Arlington, Va. - Little is known about the obscure disease group of alopecias known as cicatricial alopecia, or scarring alopecia, and to date, an effective therapy for this hair loss disease group largely remains elusive. According to one expert in the field, diagnosing the disease early is key to halting or slowing the progression of the hair loss.

Key Points

"Clinicians should realize that a perfect therapy does not exist for cicatricial alopecia.

"However, much can be done towards treating the symptoms and signs, and also for slowing disease progression.

Resurgence in interest

Dr. Price says that cicatricial alopecia has been neglected for some time by dermatologists because these disorders are rare and little is known about them.

Recently, however, the interest in cicatricial alopecia has experienced resurgence, and it has become a hot topic at dermatology conferences and meetings.

According to Dr. Price, this resurgence is due in large part to two events: first, the establishment of a working classification that aided communication between physicians and treatment protocols that followed; and secondly, the formation of the Cicatricial Alopecia Research Foundation (CARF), which has greatly increased awareness of these disorders with educational materials, advocacy in Washington, patient conferences, and an award-winning Web site ( http://www.carfintl.org/).

Biopsy

Taking a biopsy is paramount when cicatricial alopecia is suspected, and the specimen should preferably be sent to a dermatopathologist who is familiar with scalp biopsies and with cicatricial alopecias.

A dermatologist must then correlate the biopsy results with the clinical findings.

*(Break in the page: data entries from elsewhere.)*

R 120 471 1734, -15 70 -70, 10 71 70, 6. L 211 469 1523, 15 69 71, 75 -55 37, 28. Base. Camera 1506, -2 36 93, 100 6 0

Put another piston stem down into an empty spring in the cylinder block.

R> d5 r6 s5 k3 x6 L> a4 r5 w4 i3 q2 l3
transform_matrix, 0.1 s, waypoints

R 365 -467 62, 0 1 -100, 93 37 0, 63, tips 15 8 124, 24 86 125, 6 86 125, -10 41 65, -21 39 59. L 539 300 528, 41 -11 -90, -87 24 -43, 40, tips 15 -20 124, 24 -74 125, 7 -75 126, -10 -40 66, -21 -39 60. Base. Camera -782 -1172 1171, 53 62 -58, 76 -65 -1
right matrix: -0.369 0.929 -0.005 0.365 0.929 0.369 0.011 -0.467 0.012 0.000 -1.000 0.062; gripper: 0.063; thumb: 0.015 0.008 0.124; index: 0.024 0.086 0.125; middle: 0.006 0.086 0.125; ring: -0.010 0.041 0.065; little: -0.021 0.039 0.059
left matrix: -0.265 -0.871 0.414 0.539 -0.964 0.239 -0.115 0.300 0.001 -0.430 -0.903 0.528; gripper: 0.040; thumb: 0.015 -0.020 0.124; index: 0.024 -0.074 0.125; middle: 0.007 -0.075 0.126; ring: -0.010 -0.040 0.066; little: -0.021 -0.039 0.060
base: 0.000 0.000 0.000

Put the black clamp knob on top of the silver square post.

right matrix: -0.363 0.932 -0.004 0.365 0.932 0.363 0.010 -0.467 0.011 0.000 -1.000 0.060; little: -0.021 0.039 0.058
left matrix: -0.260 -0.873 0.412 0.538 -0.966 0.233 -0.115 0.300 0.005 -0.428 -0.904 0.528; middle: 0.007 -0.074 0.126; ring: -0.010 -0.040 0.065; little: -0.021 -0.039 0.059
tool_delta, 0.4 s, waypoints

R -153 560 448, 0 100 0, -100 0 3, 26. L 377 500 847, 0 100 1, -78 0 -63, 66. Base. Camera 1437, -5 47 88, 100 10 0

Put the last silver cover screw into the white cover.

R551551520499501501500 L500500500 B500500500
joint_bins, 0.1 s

Treatment is based upon the biopsy findings, which will identify the predominant cellular infiltrate - lymphocytic, neutrophilic/plasmacytic - and its location (around the isthmus and infundibulum), extent (sparse, moderate or dense), and the presence or absence of sebaceous glands.

Lymphocytic group

For the predominantly lymphocytic group, immunomodulating agents are used. Therapy consists of oral hydroxychloroquine, 200 mg twice daily, or doxycycline, 100 mg twice daily, or mycophenolate mofetil, 0.5 gm twice daily for the first month, then 1 gm twice daily for five months; or cyclosporine, 3 to 5 mg/kg/day, or 300 mg/day for three to five months.

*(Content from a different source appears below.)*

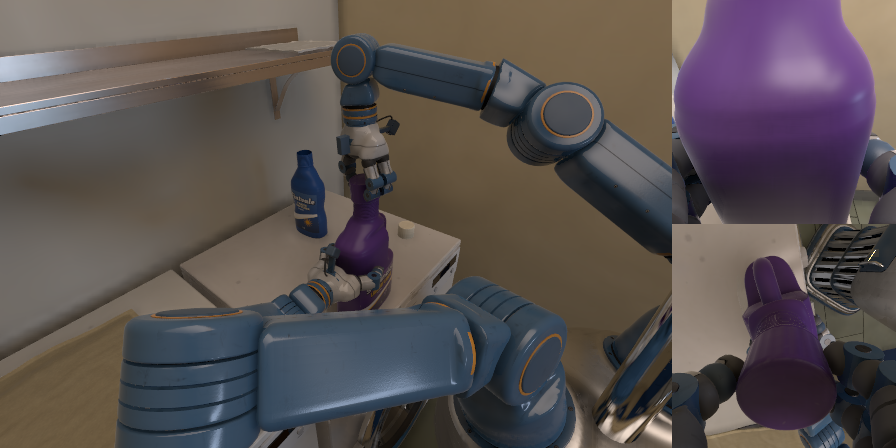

Topical therapy may consist of high-potency corticosteroids, topical tacrolimus or pimecrolimus and Derma-Smoothe/FS scalp oil. Intralesional injections of triamcinolone acetonide, 10 mg/cc are often given in inflamed, symptomatic areas of the scalp.

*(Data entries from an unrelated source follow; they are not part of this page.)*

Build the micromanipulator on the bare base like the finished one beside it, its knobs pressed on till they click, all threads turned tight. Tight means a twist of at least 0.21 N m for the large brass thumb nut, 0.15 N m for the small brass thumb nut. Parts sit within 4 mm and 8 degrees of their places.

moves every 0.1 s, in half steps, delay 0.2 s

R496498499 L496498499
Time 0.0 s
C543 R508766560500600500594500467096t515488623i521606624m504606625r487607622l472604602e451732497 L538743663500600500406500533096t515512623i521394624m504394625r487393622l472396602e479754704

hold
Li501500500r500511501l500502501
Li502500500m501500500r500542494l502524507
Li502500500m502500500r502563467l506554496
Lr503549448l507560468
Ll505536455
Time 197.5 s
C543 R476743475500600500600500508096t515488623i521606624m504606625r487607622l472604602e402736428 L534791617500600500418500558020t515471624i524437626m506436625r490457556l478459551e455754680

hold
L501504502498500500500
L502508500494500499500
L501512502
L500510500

Neutrophilic/plasmacytic group

For the predominantly neutrophilic/plasmacytic group, antimicrobial agents are used. For example, clindamycin, 300 mg twice daily for 10 to 12 weeks, along with oral rifampin, 600 mg daily.

This regimen can be substituted with ciprofloxacin, 500 to 750 mg twice daily, or cephalexin, 500 mg four times a day, or doxycycline, 100 mg twice daily, given with rifampin.

Topical therapy may consist of clindamycin solution or lotion, Derma-Smoothe/FS oil, topical corticosteroids and intralesional injections with triamcinolone acetonide.

"I use these treatments for approximately three months to see if there is improvement in symptoms, signs and spreading.

"If there is improvement, I continue the treatment for six to 12 months. If there is no improvement after three months, then another drug is selected.

"We use a standardized patient assessment chart to track response to treatment. These treatment suggestions are a rough guide for treating cicatricial alopecia.

"However, not every hair expert necessarily follows this protocol, which is fine, because until we know the cause of the different cicatricial alopecias, their management varies amongst the specialists," Dr. Price says.